Terms


JUMPSMART LLC CUSTOMER TERMS OF SERVICE

 

PLEASE READ THESE CUSTOMER TERMS OF SERVICE CAREFULLY.

 

This is a contract between You and Us (those capitalized words, and all capitalized words in this contract, are defined in the “Definitions” section below). It describes the services We will provide to You, how We will work with You, and other aspects of the business relationship between You and Us. It is a legal document so some of the language is necessarily “legalese” but We have tried to make it as readable as possible. We may periodically update this Agreement, which we may provide notice of by revising the “Last Updated” date of this Agreement or by otherwise posting on the Site, or by email or conventional mail, and/or by any other means which provides reasonable notice.  Your use of the Site after such notice is posted means that you accept these changes or updates.  You can request that We provide You archived versions of this Agreement.

 

This Agreement is so important though that We cannot provide any services unless You agree to it. By using the Site and Our Recruiting Services, You are agreeing to this Agreement.  This Agreement includes and incorporates the Site’s Privacy Policy.

 

 

  1. Definitions

 

“Agreement” means these Customer Terms of Service and all materials referred or linked to in here.

 

“Members” means those Customers from whom We charge Monthly Fees and to whom We grant Monthly Credits.

 

“We” or “Us” or “Our” means JumpSmart LLC.

 

“You” or “Your” means the users of the Site.

 

“Customers” means Members and Flat Fee users of the Recruiting Services.

 

“Flat Fee Customer” means those non-Member Customers who have paid Us the Flat Fee to perform the Recruiting Services with respect to Director Level Roles.

 

“Flat Fee” means the amount (as set forth on the site) charged to Flat Fee Customers to perform the Recruiting Services with respect to Director Level Candidates.

 

“Monthly Fee” means the amount (as set forth on the site) charged monthly to Members.

 

“Monthly Credits” means the credits provided to each Member in exchange for the Monthly Fee.

 

“Director Level” means employees at the director level or lower.

 

“C-Level” means employees above the Director Level, including vice-presidents, presidents, chiefs, executives.

 

“Candidate” means an employee of a Customer that the Customer identified and hired as a result of the Recruiting Services.

 

“Total Cash Compensation” means the total first year’s compensation (including base salary, bonuses, and any other cash incentives but excluding stock) to be paid to a C-Level Candidate. 

 

“Roles” means employment positions for which a Customer needs Recruiting Services.

 

“Recruiting Services” means the search for and provision of potential Candidates to fill Customer’s Roles as well as consultation and guidance during the employment interview, offer, and acceptance process. 

 

“Site” means the JumpSmart LLC website, available at jumpsmarttalent.com

 

“Initial Membership Term” means the period commencing on the day on which a Member first purchases its membership and ending twelve calendar months thereafter.

 

“Guarantee” means the replacement of any Candidates that leave their employment at no additional cost and without the use of an additional Monthly Credit.

 

“Confidential Information” means all information provided by You or Us ("Discloser") to the other (“Receiver”), whether orally or in writing that is designated as confidential.

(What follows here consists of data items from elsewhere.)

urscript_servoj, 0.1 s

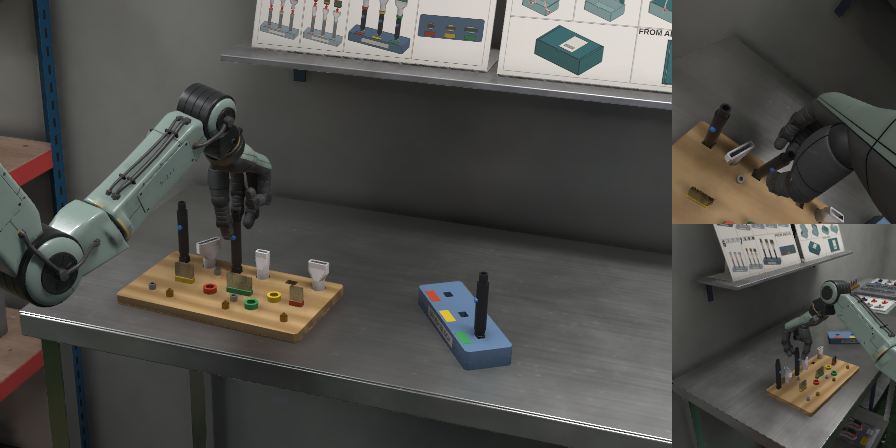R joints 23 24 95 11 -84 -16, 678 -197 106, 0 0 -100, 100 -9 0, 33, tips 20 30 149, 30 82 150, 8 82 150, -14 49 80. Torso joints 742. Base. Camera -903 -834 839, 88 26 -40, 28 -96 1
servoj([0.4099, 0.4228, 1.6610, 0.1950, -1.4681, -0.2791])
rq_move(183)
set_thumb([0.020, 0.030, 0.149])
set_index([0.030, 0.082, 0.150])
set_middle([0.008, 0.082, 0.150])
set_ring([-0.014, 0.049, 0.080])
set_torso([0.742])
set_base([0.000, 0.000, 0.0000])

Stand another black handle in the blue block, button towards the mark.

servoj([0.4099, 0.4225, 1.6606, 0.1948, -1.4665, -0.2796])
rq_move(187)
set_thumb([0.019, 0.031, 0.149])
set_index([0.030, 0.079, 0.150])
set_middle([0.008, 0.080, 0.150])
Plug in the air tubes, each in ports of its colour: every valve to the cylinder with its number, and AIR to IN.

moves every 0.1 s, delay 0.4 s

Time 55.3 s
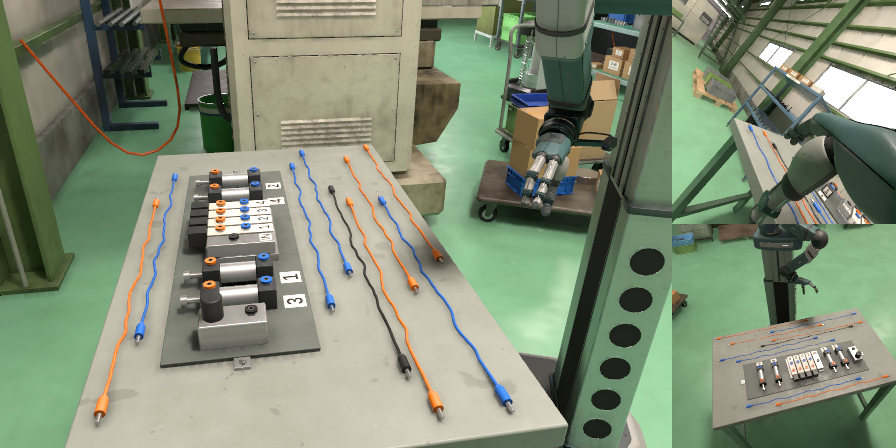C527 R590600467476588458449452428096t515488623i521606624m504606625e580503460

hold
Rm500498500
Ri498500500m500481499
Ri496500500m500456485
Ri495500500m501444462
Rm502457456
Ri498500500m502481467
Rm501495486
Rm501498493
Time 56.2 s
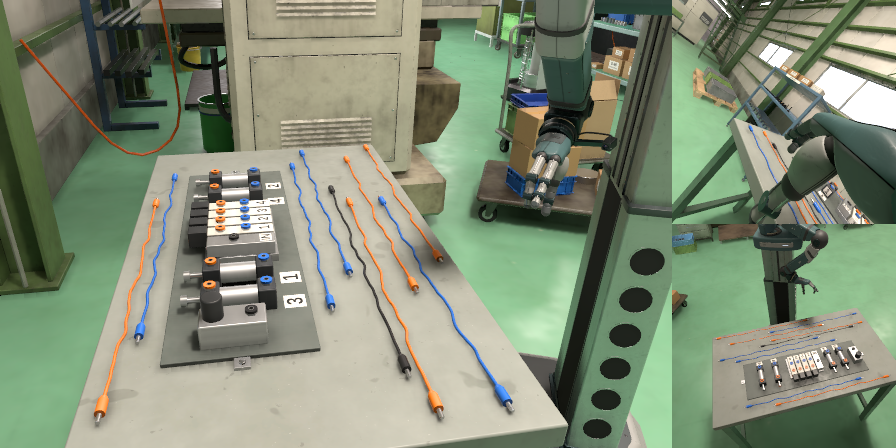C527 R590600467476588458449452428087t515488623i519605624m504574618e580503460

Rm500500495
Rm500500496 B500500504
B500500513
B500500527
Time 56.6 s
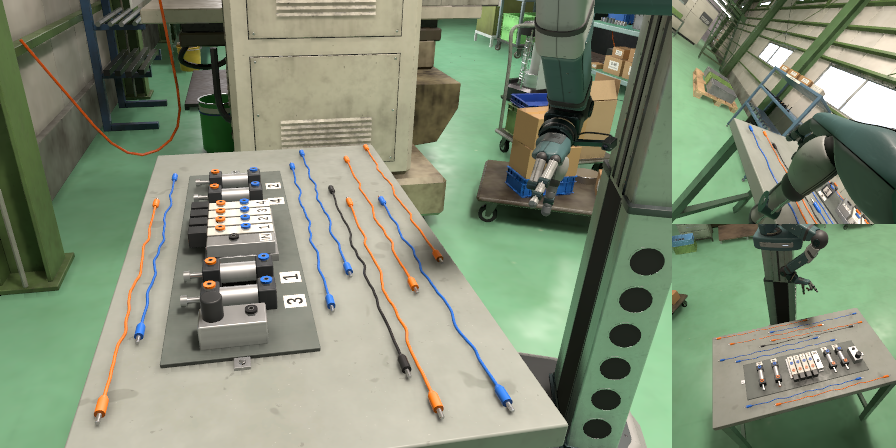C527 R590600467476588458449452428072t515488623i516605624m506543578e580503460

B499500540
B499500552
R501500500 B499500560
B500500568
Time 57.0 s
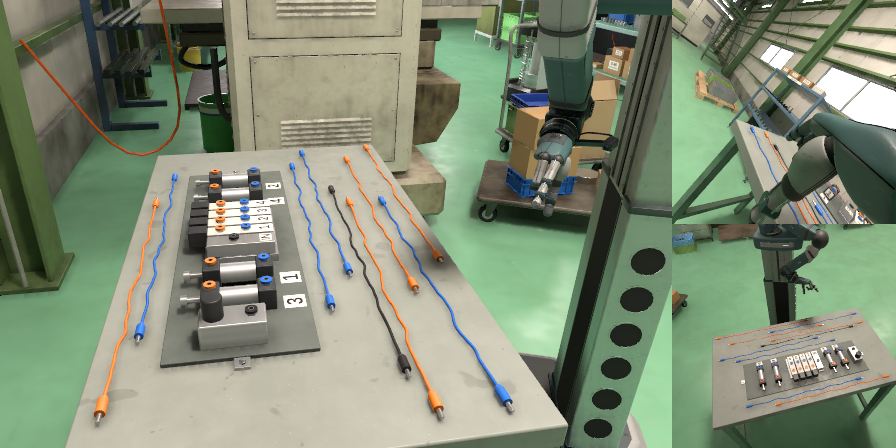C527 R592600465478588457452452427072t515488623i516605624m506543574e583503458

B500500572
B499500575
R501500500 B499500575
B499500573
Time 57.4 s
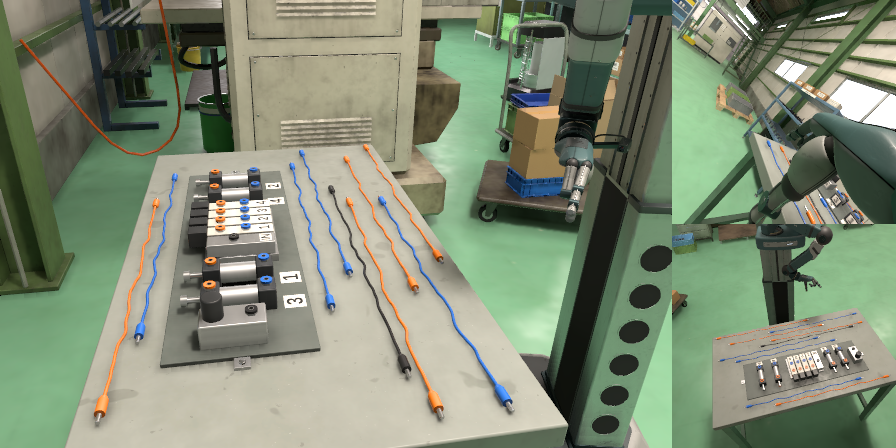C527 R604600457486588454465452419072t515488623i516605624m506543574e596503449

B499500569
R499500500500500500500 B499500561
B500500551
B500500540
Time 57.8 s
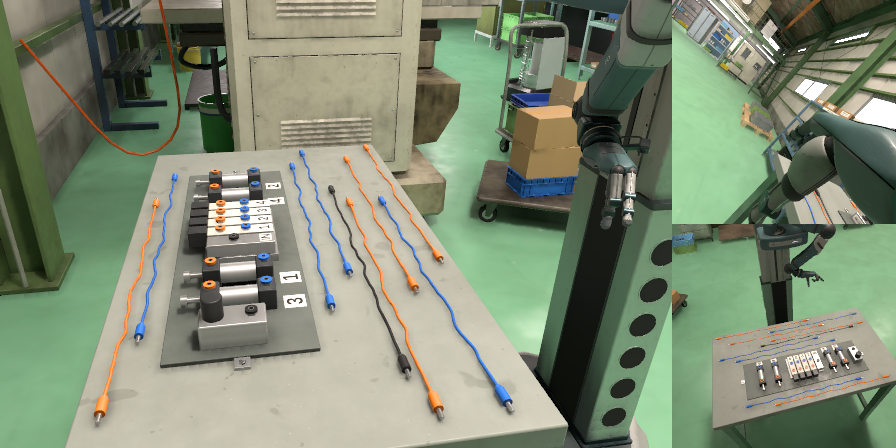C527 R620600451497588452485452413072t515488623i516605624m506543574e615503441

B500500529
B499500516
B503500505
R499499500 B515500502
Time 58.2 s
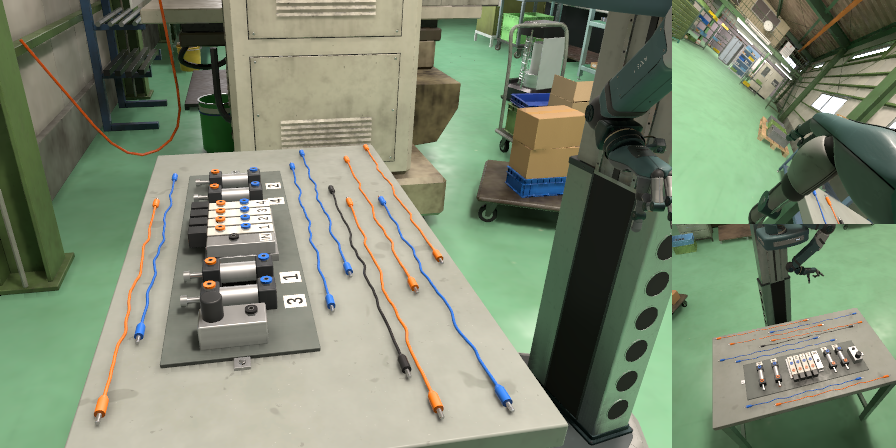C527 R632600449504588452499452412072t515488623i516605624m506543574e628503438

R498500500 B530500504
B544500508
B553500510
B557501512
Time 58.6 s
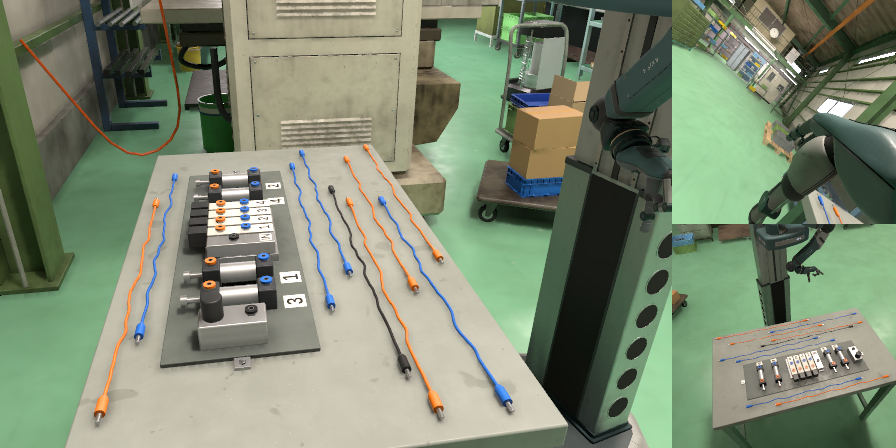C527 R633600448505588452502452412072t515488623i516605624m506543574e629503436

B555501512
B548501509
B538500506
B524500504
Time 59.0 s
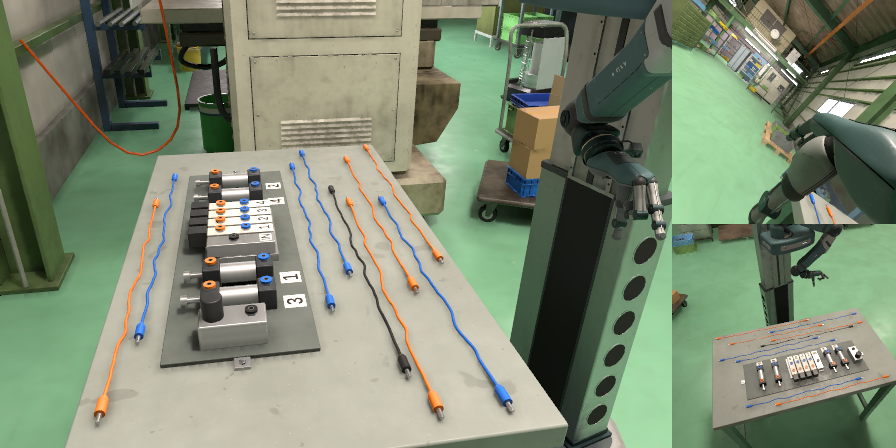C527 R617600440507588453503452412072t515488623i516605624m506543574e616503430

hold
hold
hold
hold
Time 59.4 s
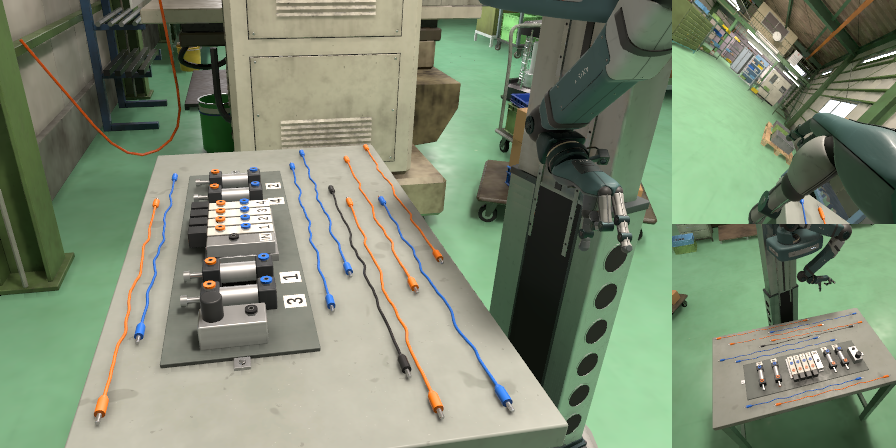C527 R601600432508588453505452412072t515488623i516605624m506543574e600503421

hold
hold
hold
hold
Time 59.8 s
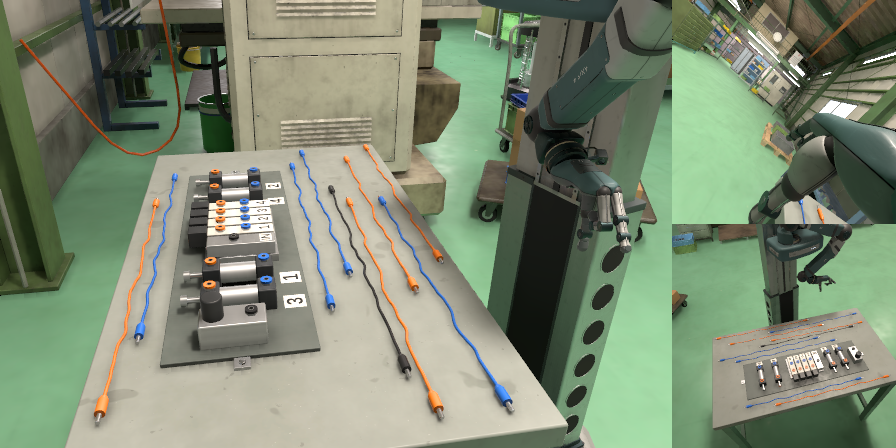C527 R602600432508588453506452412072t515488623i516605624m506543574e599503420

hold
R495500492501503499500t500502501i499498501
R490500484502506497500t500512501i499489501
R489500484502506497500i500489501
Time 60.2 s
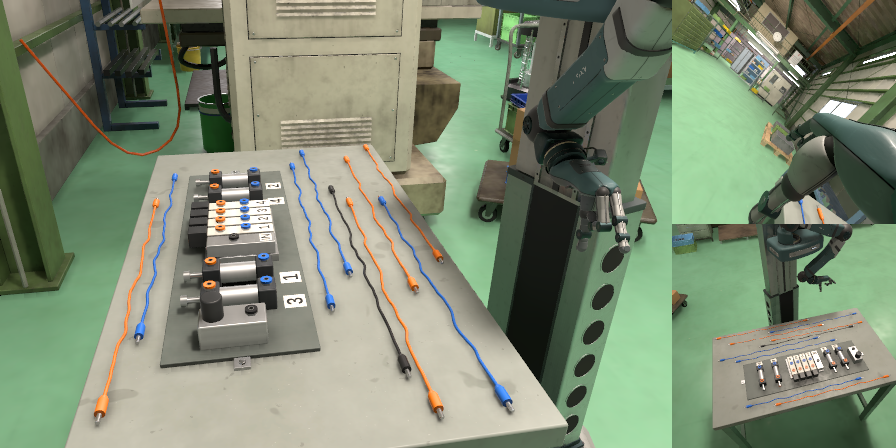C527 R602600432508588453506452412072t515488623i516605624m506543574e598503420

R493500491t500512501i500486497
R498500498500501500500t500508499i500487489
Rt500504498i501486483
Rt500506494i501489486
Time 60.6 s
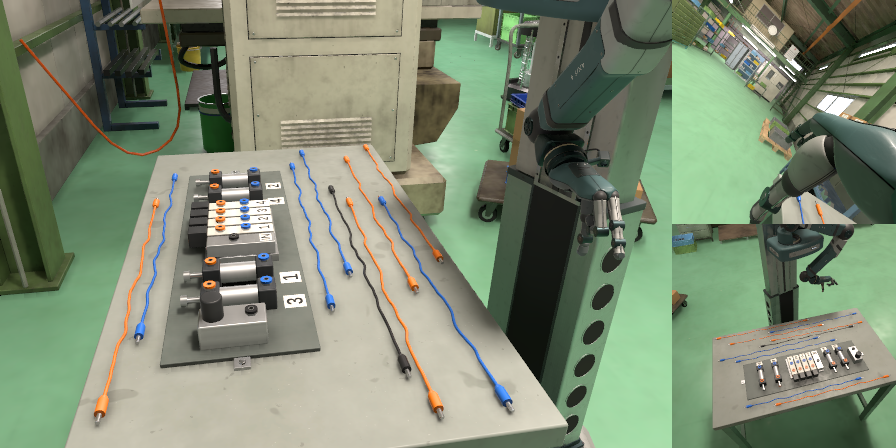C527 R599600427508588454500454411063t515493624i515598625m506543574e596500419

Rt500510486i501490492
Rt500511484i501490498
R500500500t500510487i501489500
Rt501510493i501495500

Confidential Information does not include any information that (i) is or becomes generally known to the public without breach of any obligation owed to the Discloser or (ii) was known to the Receiver before receipt from the Discloser.

 

“Standard” means a Role which is typical in the industry as far as duties, salary, reporting, skills, experience, education, and other qualifications, to be determined in JumpSmart’s sole discretion prior to the commencement of any Recruiting Services relating to that Standard Role.  

 

“Specialized” means a Role which is atypical in the industry as far as duties, salary, reporting, skills, experience, education, and other qualifications, to be determined in JumpSmart’s sole discretion prior to the commencement of any Recruiting Services relating to that Specialized Role.  As a general guideline, a Specialized Role will require of JumpSmart additional time and resources above and beyond those required by a Standard Role.

 

  1. Membership

 

  1. In exchange for the Monthly Fee, each Member shall be entitled to one Monthly Credit for each month of membership.

 

  1. The Monthly Credits are useable by the Member for either (i) Recruiting Services for a Standard Director Level Role or (ii) Recruiting Services to find and place one Standard C-Level Role in exchange for an additional fee equal to ten-percent (10%) of the C-Level Candidate’s Total Cash Compensation. 

 

  1. Members shall keep and be able to use any Monthly Credits that they have not used for as long as they remain Members.

 

  1. Members are entitled to the Guarantee for as long as they remain Members.

 

  1. Members are obligated to maintain their membership for the Initial Membership Term. After the expiration of the Initial Membership Term, Member may cancel their membership with thirty days’ notice.

 

  1. The Monthly Fee shall not be modified in amount or frequency for as long as a Member’s membership is maintained. If a Member cancels its membership and then rejoins, it will be subject to the Monthly Fee currently in effect at the time it rejoined.

 

  1. To the extent that a Member requests to use its Monthly Credits for Recruiting Services relating to a Specialized Director Level Role or a Specialized C-Level Role, the Member will be required to pay a one-time fee (in addition to any fees otherwise set forth in this Section 2) of $1000 upon the hiring of a Candidate for the Specialized Director Level Role or Specialized C-Level Role.          

           

  1. Flat Fee Customers

 

  1. In exchange for the Flat Fee, each Flat Fee Customer shall be entitled to the Recruiting Services for one Standard Director Level Role.

 

  1. Except as set forth in subsection 3.c below, Flat Fee Customers are entitled to the Guarantee for 60 days from the date of the guaranteed Candidate’s start date.

 

  1. If a Flat Fee Customer becomes a Member within thirty (30) days of the start date of a Candidate placed in a Role in exchange for a Flat Fee, the Flat Fee Customer’s first Monthly Fee will be waived and the Flat Fee Customer will be entitled to the Guarantee with respect to the Flat Fee Candidate for as long as the Customer’s membership is maintained.

 

  1. A Customer may employ the Recruiting Services at a Flat Fee only one time.  

 

  1. To the extent that a Flat Fee Custsomer requests to use the Recruiting Services for a Specialized Director Level Role, the Flat Fee Customer will be required to pay a one-time fee (in addition to any fees otherwise set forth in this Section 3) of $1000 upon the hiring of a Candidate for the Specialized Director Level Role.

 

  1. Monthly Fees

 

  1. You authorize us to charge your credit card Monthly Fees due and owing during the term of your membership. You further authorize us to use a third party to process payments, and consent to the disclosure of your payment information to such third party.

 

 

  1. You will keep your contact information, billing information and credit card information (where applicable) up to date. Changes may be made on your “Account Information” page on the Site. All payment obligations are non-cancelable and all amounts paid are non-refundable, except as specifically provided for in this Agreement.

 

 

  1. Confidentiality.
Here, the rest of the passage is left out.